In a press conference, the permanent Iraq representative to the United Nations condemned the now apparently blatant favoritism toward Saddam.

"We found that, reading this report, that in the early days the Secretariat bent over backwards to please the Saddam regime," H.E. Mr. Samir Sumaidaie, Iraq's representative, said. "At that time it was Boutros Ghali who was the Secretary General and the report asserts that he tried to please the Saddam government by accommodating its requests."

A committee appointed by the United Nations to investigate said Thursday the former head of the program, Benon V. Sevon, had helped a company owned by a friend obtain valuable contracts to sell Iraqi oil.

Sevan has denied he ever received any money.Annan will discipline Sevan and another U.N. official, Joseph Stephanides, who may have used unethical bidding for an oil-for-food contract, Mark Malloch Brown, Annan's chief of staff, said Friday.

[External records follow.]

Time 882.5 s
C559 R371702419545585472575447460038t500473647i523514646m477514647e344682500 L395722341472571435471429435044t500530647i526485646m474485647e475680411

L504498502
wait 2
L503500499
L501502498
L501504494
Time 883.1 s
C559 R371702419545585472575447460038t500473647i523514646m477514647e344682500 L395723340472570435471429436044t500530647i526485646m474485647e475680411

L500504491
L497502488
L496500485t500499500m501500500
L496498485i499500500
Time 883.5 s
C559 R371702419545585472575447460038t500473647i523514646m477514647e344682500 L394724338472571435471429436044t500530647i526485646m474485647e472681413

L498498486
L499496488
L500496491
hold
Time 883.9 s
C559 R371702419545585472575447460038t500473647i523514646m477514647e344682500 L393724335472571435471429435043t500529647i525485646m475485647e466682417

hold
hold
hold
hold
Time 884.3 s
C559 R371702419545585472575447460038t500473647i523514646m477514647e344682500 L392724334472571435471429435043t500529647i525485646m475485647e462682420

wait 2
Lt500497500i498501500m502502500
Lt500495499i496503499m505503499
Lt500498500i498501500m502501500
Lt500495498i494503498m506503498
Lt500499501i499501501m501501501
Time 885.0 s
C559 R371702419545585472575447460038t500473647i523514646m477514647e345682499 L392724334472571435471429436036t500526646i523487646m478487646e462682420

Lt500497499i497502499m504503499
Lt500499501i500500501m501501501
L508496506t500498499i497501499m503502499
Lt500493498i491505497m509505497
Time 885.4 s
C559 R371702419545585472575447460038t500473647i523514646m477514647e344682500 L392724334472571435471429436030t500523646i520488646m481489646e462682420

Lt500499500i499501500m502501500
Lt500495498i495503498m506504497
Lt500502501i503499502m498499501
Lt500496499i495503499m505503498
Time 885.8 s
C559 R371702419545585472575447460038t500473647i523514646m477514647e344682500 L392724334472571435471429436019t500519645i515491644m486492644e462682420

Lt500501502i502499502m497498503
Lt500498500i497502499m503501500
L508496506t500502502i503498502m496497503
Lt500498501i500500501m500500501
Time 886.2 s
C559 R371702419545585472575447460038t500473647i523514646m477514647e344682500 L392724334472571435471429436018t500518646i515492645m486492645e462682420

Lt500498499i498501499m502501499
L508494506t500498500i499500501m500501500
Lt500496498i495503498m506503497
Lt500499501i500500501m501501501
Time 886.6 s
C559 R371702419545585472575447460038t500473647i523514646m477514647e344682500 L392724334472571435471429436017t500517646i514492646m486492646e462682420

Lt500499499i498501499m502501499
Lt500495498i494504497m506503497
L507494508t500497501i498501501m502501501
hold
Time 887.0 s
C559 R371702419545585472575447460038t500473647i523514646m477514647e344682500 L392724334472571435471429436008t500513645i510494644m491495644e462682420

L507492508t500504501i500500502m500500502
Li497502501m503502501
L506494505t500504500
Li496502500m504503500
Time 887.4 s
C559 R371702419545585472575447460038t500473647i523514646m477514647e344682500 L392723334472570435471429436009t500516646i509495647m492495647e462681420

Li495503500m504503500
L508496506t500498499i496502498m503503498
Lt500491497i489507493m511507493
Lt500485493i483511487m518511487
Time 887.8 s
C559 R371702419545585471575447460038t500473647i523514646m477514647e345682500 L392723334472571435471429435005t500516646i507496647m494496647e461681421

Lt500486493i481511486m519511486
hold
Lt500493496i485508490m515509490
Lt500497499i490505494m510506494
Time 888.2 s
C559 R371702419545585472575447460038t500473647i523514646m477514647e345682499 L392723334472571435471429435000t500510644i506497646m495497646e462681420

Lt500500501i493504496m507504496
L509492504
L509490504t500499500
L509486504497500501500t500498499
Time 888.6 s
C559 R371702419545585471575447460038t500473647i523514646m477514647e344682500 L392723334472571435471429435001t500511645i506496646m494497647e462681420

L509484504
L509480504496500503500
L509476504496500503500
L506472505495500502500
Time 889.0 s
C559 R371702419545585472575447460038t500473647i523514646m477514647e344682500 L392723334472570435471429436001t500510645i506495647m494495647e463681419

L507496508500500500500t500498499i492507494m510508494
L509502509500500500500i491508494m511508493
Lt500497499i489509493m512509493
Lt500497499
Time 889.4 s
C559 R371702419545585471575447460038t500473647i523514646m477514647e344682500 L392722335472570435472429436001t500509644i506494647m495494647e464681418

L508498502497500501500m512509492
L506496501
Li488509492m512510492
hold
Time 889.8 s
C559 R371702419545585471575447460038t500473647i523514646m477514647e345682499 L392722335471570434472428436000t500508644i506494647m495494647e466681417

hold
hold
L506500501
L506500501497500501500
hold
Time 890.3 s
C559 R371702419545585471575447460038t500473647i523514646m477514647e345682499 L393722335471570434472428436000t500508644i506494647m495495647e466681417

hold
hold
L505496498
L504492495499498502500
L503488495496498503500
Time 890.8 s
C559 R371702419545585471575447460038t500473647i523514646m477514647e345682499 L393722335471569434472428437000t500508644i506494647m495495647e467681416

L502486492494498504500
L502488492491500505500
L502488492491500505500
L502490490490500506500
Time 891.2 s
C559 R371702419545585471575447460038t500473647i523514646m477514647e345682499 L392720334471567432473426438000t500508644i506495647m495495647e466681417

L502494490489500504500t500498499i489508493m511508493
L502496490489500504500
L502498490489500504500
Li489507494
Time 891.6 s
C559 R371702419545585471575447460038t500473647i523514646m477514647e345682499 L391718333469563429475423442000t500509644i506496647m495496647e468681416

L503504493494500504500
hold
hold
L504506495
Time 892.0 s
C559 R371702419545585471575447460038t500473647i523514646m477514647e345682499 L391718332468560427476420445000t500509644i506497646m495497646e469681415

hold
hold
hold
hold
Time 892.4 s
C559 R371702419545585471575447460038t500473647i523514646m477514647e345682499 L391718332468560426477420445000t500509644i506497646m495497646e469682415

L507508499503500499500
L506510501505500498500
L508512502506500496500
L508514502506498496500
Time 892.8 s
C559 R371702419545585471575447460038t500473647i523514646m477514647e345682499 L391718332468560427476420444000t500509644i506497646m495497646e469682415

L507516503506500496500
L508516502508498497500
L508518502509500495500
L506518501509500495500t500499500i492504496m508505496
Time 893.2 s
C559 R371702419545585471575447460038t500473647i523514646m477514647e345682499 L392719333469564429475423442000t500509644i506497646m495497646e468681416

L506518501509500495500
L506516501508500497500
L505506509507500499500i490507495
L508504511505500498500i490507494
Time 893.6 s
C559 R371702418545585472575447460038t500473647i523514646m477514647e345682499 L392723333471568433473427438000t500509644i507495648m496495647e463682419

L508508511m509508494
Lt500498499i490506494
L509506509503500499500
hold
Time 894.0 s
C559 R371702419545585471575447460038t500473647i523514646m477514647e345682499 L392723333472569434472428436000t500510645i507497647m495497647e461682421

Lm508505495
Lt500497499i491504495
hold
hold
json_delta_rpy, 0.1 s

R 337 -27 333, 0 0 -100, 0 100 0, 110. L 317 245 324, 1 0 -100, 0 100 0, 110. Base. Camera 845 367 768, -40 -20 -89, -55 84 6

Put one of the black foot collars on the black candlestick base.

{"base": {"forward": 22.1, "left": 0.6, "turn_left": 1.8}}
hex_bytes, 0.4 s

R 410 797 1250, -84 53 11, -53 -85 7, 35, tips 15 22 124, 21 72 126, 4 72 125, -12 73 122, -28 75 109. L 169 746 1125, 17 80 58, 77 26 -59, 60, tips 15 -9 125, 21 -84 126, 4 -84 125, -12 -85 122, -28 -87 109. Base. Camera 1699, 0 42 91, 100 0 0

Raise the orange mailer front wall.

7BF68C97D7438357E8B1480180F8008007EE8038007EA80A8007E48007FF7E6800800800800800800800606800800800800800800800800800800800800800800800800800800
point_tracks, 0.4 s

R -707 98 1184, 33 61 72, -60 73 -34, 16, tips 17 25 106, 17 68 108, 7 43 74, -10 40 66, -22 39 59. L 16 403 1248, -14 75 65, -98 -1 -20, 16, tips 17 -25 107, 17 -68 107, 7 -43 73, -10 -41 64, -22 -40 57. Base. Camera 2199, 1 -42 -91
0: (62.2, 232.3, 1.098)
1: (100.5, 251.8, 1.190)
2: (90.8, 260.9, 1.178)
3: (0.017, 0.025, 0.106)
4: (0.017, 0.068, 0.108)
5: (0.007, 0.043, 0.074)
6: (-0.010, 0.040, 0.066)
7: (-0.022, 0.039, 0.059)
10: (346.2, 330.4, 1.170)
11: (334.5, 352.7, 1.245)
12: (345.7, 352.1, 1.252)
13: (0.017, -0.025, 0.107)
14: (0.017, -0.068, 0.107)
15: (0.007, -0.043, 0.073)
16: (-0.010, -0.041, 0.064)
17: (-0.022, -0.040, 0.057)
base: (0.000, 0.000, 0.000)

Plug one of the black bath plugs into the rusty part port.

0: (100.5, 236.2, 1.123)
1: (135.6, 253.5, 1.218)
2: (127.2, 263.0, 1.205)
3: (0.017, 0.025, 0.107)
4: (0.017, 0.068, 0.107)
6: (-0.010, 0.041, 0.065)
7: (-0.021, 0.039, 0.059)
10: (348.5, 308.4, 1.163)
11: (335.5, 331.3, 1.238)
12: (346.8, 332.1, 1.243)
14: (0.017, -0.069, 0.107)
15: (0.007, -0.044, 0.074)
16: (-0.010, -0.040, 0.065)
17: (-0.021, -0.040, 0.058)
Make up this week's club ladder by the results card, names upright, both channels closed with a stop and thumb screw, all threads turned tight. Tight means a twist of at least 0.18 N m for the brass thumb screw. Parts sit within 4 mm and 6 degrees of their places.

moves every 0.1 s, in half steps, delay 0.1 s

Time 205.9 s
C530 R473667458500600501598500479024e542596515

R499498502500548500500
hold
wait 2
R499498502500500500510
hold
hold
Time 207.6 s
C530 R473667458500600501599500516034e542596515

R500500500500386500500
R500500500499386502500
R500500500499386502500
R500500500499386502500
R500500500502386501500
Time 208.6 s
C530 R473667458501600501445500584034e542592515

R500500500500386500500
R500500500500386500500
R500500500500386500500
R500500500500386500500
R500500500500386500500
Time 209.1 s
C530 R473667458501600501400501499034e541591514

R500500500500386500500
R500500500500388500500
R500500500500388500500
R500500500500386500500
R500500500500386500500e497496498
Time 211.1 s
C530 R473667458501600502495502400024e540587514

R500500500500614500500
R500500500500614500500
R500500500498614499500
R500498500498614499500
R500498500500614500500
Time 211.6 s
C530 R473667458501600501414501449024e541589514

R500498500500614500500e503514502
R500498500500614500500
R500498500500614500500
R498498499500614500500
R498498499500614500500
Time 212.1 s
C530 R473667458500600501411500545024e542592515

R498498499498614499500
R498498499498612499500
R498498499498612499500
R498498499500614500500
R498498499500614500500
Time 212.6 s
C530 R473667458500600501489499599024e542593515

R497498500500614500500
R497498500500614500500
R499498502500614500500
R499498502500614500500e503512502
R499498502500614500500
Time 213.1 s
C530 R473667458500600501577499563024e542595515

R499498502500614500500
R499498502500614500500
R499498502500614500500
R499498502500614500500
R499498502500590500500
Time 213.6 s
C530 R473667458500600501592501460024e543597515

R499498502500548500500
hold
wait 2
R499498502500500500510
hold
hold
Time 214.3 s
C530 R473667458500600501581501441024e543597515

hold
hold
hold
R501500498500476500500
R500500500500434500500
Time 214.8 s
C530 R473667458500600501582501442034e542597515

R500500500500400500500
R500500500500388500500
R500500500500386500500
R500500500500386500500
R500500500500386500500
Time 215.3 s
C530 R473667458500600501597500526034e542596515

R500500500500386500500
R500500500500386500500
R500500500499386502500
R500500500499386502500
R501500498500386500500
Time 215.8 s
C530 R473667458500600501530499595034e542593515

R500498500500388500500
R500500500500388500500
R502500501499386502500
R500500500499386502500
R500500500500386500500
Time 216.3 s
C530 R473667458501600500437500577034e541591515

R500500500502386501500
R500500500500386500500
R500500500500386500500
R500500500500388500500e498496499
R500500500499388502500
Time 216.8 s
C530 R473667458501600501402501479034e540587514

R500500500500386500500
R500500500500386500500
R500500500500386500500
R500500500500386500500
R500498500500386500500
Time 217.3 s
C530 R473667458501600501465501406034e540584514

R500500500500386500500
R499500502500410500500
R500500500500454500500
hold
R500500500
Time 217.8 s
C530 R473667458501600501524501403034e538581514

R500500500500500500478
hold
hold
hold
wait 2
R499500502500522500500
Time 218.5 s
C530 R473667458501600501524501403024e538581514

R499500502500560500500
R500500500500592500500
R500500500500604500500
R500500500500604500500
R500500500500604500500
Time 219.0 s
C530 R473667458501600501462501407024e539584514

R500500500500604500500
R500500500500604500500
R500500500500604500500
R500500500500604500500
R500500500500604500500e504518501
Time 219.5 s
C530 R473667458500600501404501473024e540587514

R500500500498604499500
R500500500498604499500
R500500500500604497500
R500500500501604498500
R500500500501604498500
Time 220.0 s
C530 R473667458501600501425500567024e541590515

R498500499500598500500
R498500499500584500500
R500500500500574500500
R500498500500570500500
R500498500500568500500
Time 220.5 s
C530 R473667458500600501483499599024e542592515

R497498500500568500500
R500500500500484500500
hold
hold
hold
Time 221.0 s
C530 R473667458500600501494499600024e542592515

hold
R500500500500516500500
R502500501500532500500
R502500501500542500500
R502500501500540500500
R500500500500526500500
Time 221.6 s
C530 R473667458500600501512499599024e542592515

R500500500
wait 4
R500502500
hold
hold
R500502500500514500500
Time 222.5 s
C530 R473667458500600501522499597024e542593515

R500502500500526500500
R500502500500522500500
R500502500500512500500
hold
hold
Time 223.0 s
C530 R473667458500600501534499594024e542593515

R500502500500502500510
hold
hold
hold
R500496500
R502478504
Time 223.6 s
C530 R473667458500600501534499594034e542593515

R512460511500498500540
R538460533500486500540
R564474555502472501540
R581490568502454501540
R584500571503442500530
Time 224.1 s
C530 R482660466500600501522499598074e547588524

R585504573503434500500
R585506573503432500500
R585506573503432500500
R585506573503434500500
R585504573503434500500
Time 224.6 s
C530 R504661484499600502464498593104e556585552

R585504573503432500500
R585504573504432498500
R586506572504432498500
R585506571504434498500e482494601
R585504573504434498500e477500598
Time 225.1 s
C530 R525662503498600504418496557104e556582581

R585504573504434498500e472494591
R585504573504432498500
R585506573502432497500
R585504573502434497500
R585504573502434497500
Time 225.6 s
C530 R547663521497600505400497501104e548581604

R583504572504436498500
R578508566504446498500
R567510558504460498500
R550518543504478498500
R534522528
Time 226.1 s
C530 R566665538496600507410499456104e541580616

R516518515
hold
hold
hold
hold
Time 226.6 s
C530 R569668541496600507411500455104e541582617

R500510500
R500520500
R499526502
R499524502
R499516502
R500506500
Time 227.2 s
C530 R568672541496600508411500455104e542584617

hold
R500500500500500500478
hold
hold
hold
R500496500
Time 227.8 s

The investigation report released Thursday by the panel headed by Paul A. Volcker, a former chairman of the Federal Reserve, described the U.N. program as marred by political favoritism and mismanagement. In the report, Volcker accused Stephanides of "tainting" biddingfor an oil-for-food contract. Stephanides now heads the Security Council Affairs Division in the U.N. Department of Political Affairs.

Ereli, noting another report will follow the interim one issued on Thursday, said the State Department was not in a position "to come into any definitive conclusions until the full accounting is done."

Investigations also are being conducted by five congressional committees and a federal prosecutor in New York.

Sen. Norm Coleman, the Republican who called for Annan's resignation over the oil-for-food allegations, said he was pleased with Volcker's 219-page preliminary report and urged the secretary-general to lift Sevan's diplomatic immunity so the case can be reviewed by U.S. federal prosecutors.

"There is more than enough probable cause to believe Benon Sevan's actions constitute criminal activity," Coleman said.

Volcker disagreed, saying "we are not here to tear down, we are here to restore" the credibility of the United Nations. But he warned that "unless the United Nations maintains high standards of integrity it will not be able to command the support of member states."

Despite Sevan's claims that he never recommended any oil companies, Volcker's Independent Inquiry Committee said it had evidence that Sevan asked Iraq to give a small Swiss-based oil company, African Middle East Petroleum Co. Ltd. Inc., known as AMEP, the opportunity to buy oil. The company received the allocations and earned $1.5 million from them, it said.

Volcker's panel said it is still investigating "the scope and extent of benefits" that Sevan received for his requests.

The report did not say Sevan received kickbacks, but expressed concern at $160,000 in cash, which he said he received from his aunt in his native Cyprus from 1999-2003. The report questioned this "unexplained wealth," noting that his aunt, who recently died, was a retired Cyprus government photographer living on a modest pension.